Supervisor: Associate Professor, Cosmin Eugen Oance
Students: Henriette Naledi Winther Hansen and Jóhann Utne
- The report.pdf document is our BSc thesis: it presents the description of the project including a literature survey on TSP-related work. In particular it presents several algorithms aimed at solving TSP, then it chooses from these the one most suitable for execution on GPU hardware, then it zooms on the parallelization (and optimization) strategy and finally it presents an experiment that systematically evaluates the accuracy and the runtime (GPU) performance of our implementations.
- The CUDA directory contains the CUDA implementation of the 2-Opt algorithm, together with publicly available code from O’Neil et.al (https://userweb.cs.txstate.edu/~mb92/papers/pdpta11b.pdf).
- The Data directory, contains all the datasets acquired from the TSBLIB95 library (http://comopt.ifi.uni-heidelberg.de/software/TSPLIB95/tsp/).
- The Futhark directory contains the Futhark implementation of the 2-Opt algorithm.
- The Sequentielt directory, contains the sequential implementations of the 2-Opt, ACO, and SA algorithms.
To compile and run the CUDA implementation with a sample program go to the CUDA folder and insert,
make prepro && ./prepro 
to terminal. This program will run on the dataset KroA100.tsp with 75000 climbers.
To compile the Futhark implementation go to the Futhark folder and insert
futhark cuda TSP.fut
to terminal. To run insert
./TSP −t /dev/stderr −r 10 < ../Data/berlin52.txt 
this will print the time 10 times and the final number (ending with i32) will be the best cost of the tour computed. When loading the dataset berlin52.txt it will automatically run with 100 climbers.

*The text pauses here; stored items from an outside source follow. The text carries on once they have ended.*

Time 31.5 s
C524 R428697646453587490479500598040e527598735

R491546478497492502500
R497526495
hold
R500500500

To compile the sequential implementation go to the Seqventielt folder and insert
make all
in terminal. To run the programs different arguments are needed. To run the ACO program insert
./aco <../Data/dataset.tsp> <number of ants> < number of iterations>
in terminal with a dataset, a given number of ants and a given number of iterations. To run the SA program insert
./sa <../Data/dataset.tsp>
in terminal with a dataset. To run the 2-Opt program insert
./2opt <../Data/dataset.tsp> <number of climbers>
in terminal with a dataset and a given number og climbers.

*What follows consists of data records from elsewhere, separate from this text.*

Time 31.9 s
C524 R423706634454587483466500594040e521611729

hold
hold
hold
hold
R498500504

This project aims to efficiently solve the Travelling Salesman Problem (TSP) on the GPU. A short survey of three popular heuristic algorithms (2-Opt local search, Ant Colony Optimization, and Simulated annealing) is made. 2-Opt was chosen to be parallelized and implemented in CUDA. The 2 opt algorithm uses "climbers" that start with an initial solution, and improves it until a local optimum has been found. The GPU implementation exploits both degrees of parallelism by assigning one climber to a CUDA block (of threads). The code is publicly available at https://github.com/henni3/BA-project. The solution is compared with another 2-Opt implementation on the GPU by O’Neil et al. (https://userweb.cs.txstate.edu/~mb92/papers/pdpta11b.pdf) where one climber is assigned to one thread, i.e., this implementation uses only the parallelism of (different) climbers. Our project also evaluates how the accuracy of the solution depends on the number of climbers: Compared to the implementation by O’Neil et al., this project (1) achieved up to 27x speedup on a 100-city dataset that uses 1000 climbers, but (2) it becomes up to 3x slower when using 100000 climbers. However, when using 1000 climbers the accuracy of the solutions is already within 5% of the optimal, indicating that a greater number of climbers might not be necessary (for many datasets). Our implementation does not reach the peak bandwidth of the GPU for smaller datasets (with < 100 cites), but for the bigger datasets, it exceeds the peak GPU bandwidth, because the majority of memory accesses hit the L2 cache.